Transdifferentiation
Transdifferentiation, as a relatively novel phenomenon, questions the idea that differentiated cells have reached an irreversible and permanent state. Transdifferentiation involves direct conversion from one cell type into another without restarting development; its main criteria being lineage relationship and molecular differences that distinguishes between these cell types on an intracellular level.
Chemical methods for inducing transdifferentiation allow scientists to precisely control the concentration, duration, and timing of small molecule treatments that induce reprogramming, which allows for the generation of specific cell types in an exact fashion. Furthermore, stepwise or sequential transdifferentiation mimicking natural development provides useful strategies in creating complex cell populations.
Chemical transdifferentiation’s reprogramming effects may be more robust and efficient than that of fibroblast-to-iPSC conversion, making it an attractive method of regenerating desired cell types for therapeutic applications. Furthermore, using chemicals for inducing transdifferentiation leads to greater differentiation which results in functional cells with desirable biophysical properties.
Researchers have devised numerous protocols for inducing neuronal transdifferentiation using different sources of somatic cells. These procedures provide a powerful means of creating alternative autologous cell therapies for neurodegenerative conditions as well as human mechanistic studies and new drug screening systems.
Furthermore, these methods offer an invaluable complement to reprogramming models that explore neurological disease modeling from iPSCs – particularly when producing cell types that retain age-related neurological disease phenotypes.
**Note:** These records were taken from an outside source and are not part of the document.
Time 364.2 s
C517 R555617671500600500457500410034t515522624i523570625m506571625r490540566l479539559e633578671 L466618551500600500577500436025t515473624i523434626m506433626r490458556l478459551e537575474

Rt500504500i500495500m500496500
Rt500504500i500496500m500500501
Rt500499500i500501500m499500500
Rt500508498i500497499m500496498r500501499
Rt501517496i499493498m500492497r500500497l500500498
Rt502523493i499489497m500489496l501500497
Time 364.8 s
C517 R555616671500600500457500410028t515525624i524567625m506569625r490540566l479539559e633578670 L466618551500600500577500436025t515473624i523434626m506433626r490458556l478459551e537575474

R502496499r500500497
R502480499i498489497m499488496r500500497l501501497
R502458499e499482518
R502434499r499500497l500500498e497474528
Recently, an example of direct conversion occurred with dermal fibroblasts to striatal neurons using miRNA-based direct reprogramming. The newly generated neurons displayed various neurodegenerative disease traits found in patients with Huntington’s disease such as nuclear huntingtin protein aggregates and spontaneous aggregation phenotypes that are characteristic of this degenerative condition.
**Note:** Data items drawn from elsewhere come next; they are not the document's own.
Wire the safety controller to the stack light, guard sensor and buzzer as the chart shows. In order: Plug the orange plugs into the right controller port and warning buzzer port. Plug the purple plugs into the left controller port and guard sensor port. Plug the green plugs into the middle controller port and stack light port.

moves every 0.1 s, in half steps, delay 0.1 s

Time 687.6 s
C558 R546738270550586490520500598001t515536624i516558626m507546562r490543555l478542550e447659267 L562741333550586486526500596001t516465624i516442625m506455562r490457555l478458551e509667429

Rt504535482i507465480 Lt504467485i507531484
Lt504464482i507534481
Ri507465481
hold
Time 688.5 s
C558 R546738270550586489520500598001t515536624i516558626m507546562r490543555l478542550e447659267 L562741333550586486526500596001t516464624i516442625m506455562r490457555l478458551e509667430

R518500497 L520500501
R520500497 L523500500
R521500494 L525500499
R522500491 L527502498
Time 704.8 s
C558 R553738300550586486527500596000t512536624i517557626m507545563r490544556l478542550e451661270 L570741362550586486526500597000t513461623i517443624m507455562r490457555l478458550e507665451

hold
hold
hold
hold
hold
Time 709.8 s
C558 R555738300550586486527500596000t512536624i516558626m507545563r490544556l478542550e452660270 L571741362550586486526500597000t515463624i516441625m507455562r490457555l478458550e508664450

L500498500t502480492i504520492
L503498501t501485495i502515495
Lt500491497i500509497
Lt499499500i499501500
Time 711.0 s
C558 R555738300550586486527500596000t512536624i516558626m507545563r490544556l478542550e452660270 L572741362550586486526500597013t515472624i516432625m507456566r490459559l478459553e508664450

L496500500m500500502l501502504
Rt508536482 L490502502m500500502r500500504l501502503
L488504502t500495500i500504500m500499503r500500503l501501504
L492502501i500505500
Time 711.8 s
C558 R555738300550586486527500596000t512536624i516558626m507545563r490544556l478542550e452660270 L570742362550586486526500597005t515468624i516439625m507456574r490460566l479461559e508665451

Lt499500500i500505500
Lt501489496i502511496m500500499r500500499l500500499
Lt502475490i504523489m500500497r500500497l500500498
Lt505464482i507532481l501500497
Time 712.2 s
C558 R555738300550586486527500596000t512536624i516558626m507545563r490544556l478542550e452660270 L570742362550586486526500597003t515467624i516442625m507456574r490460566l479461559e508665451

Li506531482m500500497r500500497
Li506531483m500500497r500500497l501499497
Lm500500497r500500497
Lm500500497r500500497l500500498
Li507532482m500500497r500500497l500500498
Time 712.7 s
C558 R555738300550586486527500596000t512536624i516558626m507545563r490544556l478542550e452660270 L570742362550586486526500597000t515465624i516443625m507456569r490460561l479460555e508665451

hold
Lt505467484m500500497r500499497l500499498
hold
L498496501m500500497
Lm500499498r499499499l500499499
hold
Chemical transdifferentiation research offers promise; however, several obstacles and limitations prevent its clinical application. With further advancements and technological developments, its future looks bright.
Regeneration
Jellyfish are great examples of regeneration in nature, with new arms, tails and even bodies emerging through regeneration processes called epimorphic regeneration. Scientists are now trying to harness this power so as to produce replacement organs for those lost organs.
Regeneration can also help address environmental problems, like jellyfish swarming in an area to alter its chemical makeup. They remove nutrients by digesting dead fish and squid, competing against phytoplankton that deplete oxygen from waterbodies, and bind microplastics out of circulation through mucus production in their bodies.
As with other cnidarians, jellyfish are hermaphrodites that can self-fertilize. Reproducing asexually by releasing eggs and sperm into the water where they float until meeting other gametes; some species spawn all at once before female jellyfish fertilize their eggs by dipping their bell into sperm-containing pools; once fertilized, embryos may move onto new body forms such as medusas or tentacled forms of lion’s mane jellyfishes.
As fish populations decline, jellyfish blooms have become more widespread worldwide. Overfishing creates “dead zones” in which oxygen levels drop precipitously; competing jellyfish species vie with phytoplankton for the limited supply. With less competition for zooplankton consumed by other marine life, jellies are freer to expand their habitats and reproduce more quickly – this bodes well for mankind as jellies help clean up our oceans; but an expanding population may prove dangerous and it is essential that ways are found for keeping growth balanced against needs other marine life species.